The fire roared now, its heat thawing Abigail’s face, causing an itchy burn in her left cheek. “Lawrence,” she said, “that’s a real sad story. But there’s something you’re missing, and maybe if you figured it out, you might be on your way to changing some things.”

“What am I missing, Abby?”

She looked at his purple right eye, the line of dried blood cracking down his cheek like old plaster. “It’s still all about you. What you lost. What you won’t ever get to experience. It’s about you getting old, feeling empty. I was four when you left, and I didn’t hear from you again until you wrote me about this trip. Not on birthdays. Not on Christmas. Do you know I believed I’d done something to make you leave us? That it was somehow my fault?”

“Abby, you have to know that—”

“And that in some deep and broken part of me, I still believe that? You left us. Mom never married. Practically holed herself up in that house for years, thinking you’d come back. Maybe if I’d had a brother or a sister, it wouldn’t have been so god-awful lonely. When I got into Columbia, you know she had to come to New York with me? ’Cause I couldn’t leave her in Baltimore? ’Cause she had nothing? No one? I didn’t spend college in a dorm. I lived with my mother in a tiny Brooklyn apartment, through two suicide attempts, three commitments, every second spent studying or working so we could eat, so we’d have heat in the winter, waking up, middle of the night sometimes, hearing her talking in the dark as I stood at her door, realizing it was you she was talking to, like you were lying in bed with her. Like you loved her. Even speaking for you. Do you know what that’s like? To hear your mother re-enacting the first time you two met? Fantasizing about a man who’d left her twenty years ago? Look, Mom’s better now, and I’m a big girl, got my own life. This isn’t about me crying for the daddy I never had.
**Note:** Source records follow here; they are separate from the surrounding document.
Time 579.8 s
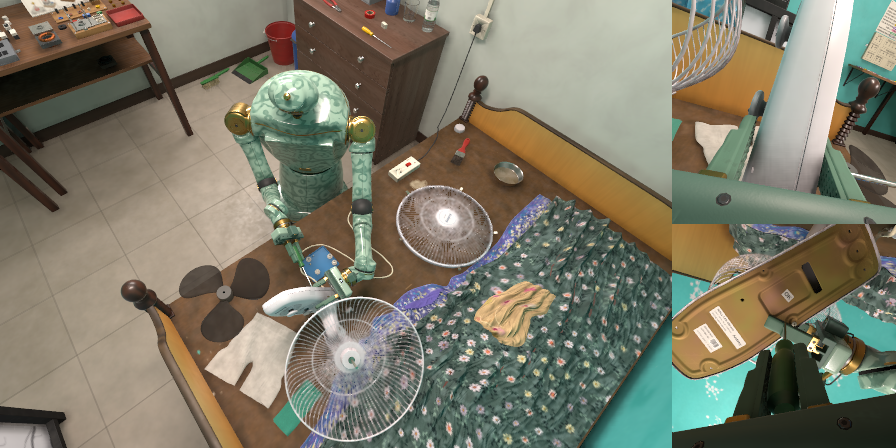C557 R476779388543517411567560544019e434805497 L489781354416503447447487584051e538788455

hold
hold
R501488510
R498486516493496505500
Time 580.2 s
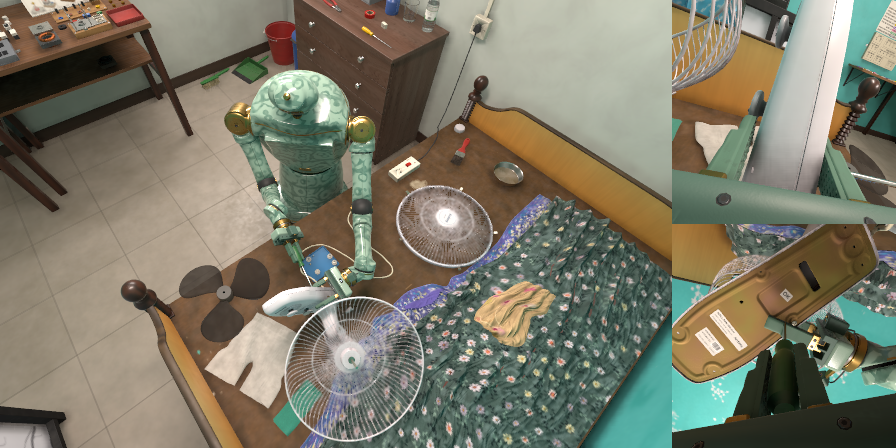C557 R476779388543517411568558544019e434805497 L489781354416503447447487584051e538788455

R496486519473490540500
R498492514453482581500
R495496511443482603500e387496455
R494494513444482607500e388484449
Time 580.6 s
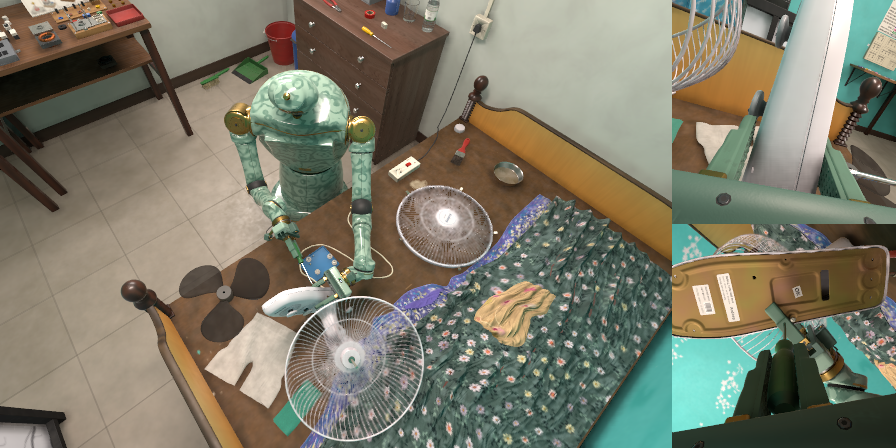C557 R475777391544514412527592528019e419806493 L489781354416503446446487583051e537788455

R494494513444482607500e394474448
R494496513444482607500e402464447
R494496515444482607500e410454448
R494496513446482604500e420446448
But I wish you could’ve been there with me, just one of those nights, seen what you turned her into.”

Lawrence drew back. He got up and walked over to the empty window frame. Several rocking chairs creaked out on the back porch, pushed by the wind. Lawrence looked back at his daughter. Abigail stared up at her father. She wanted to see his face streaked with firelit tears. Wanted to catch just a glimmer of self-loathing or shame in her father’s eyes, though it wouldn’t have changed much. But it might’ve been a start.

Lawrence had gone hard. He scowled, as if deeply offended, and in the light of the flames, his face appeared faintly grotesque and very old.

1893

FORTY-TWO

Oatha Wallace walked into the saloon without bothering to shed his oilskin slicker or knock the snow from his stovepipe boots, tracking great clumps of ice and powder as he crossed the board floor. Lana Hartman sat at the piano, working quietly through the first movement of Beethoven’s Moonlight Sonata.

The young deputy still snored in drunken bliss beside the stove, wrapped in a bearskin robe, a spittoon between his legs.